En aquel entonces vivía en una esquizofrenia. Oía voces en mi cabeza: la voz de mi propio Pepe Grillo que me decía que cualquier cosa que hacía estaba mal hecha; una voz que me limitaba, que me reprendía, que me insultaba, que me inmovilizaba, que me ataba, que me impedía cualquier vestigio de libertad. “No hagas esto, ni aquello, ni mucho menos eso otro”. Muchísimos años después aprendí de todo eso que no hay mayor miedo que el que uno siente por uno mismo, por dejar aflorar todo aquello que se reprime, por permitir que otro supiera —¿o sepa? ¿Cómo debe ir el verbo aquí?— lo que movían mis deseos, lo que yo era; miedo a permitirme todo aquello de lo que me sabía capaz. El lío es que, de tanto pensar en ti, te vuelves narcisista y el problema con el narcisismo no es el egoísmo, sino la incapacidad de entender que los otros también sienten. El narcisismo no deja ver a los otros.
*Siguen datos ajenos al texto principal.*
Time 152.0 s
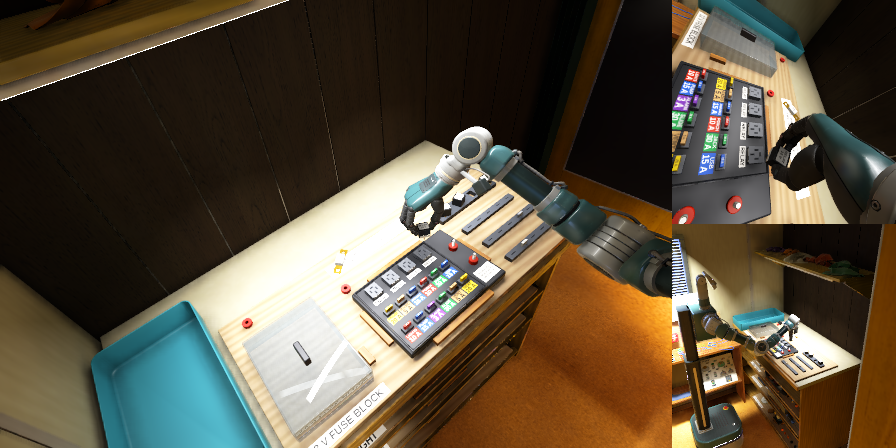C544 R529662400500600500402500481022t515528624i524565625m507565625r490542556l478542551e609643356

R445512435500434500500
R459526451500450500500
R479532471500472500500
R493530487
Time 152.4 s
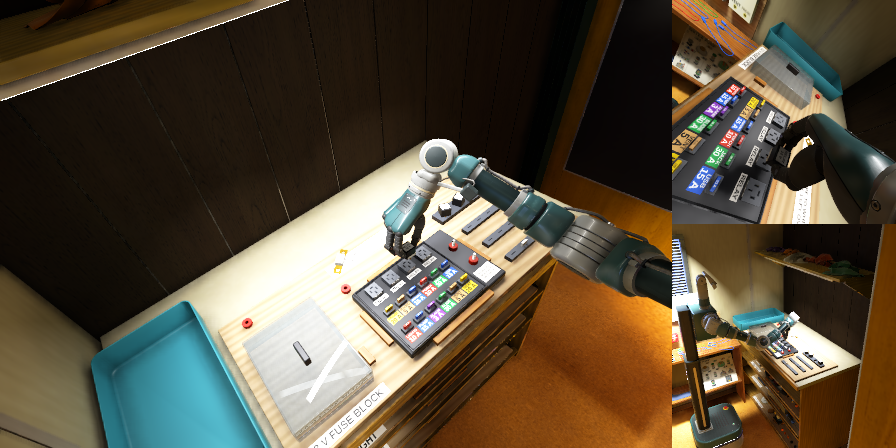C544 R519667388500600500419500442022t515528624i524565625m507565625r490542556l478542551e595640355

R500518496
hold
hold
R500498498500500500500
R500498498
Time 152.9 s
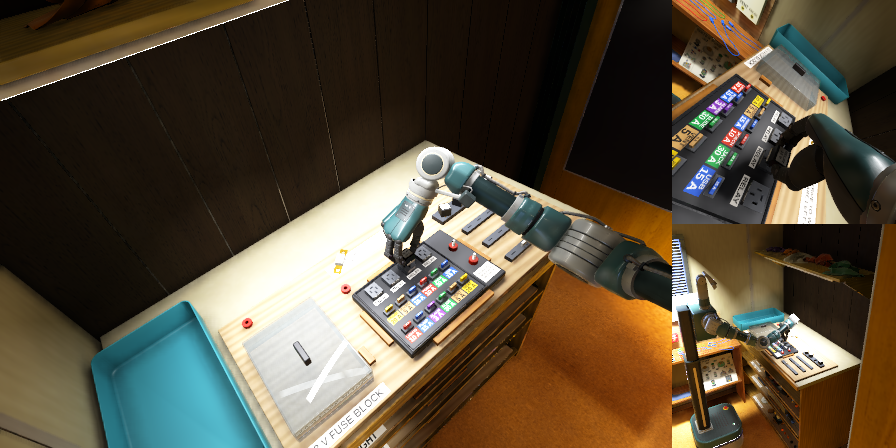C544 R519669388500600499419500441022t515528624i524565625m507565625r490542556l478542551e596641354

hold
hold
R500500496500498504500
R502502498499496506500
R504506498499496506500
Nos hace insensibles ante todo lo que no sea el yo.

 

Algo que escribí en mi pubertad con esa letra agarrapatada que me cuesta tanto a mí mismo leer, dice: “Salvo escribir, todo me asusta”. Escribir era lo que hacía para liberarme, pero, ante todo, lo hacía como un acto de resistencia. ¿Escribo, luego vivo? Era también lo único en lo que confiaba, y por eso estoy cargado de papeles desde la adolescencia: cuadernos, libretas, hojas sueltas, post-it, pañuelos, servilletas. Cajas repletas con papeles en los que he documentado toda mi existencia. Y luego está la soledad, esa mariposa negra que se mete en el alma y una vez allí es imposible de espantar. Leo en una libreta de tiempo atrás: “Nadie imagina lo difícil que es tener que vivir solo conmigo mismo. Necesito la compañía de mis demonios. De todos. Me ayudan a enfrentar, día a día, no el odio, ni la furia, ni la burla, ni aquello ni lo demás, sino lo peor: la resignación, eso de tener que ser lo que soy como si se tratara de un libreto escrito desde el más allá; un libreto al que no puedo aportarle nada diferente de lo que ya dice; un libreto en el que me debo conformar con ser tan solo el protagonista; un libreto en el que ‘elegir’ no es un verbo que pueda pronunciar en primera persona”.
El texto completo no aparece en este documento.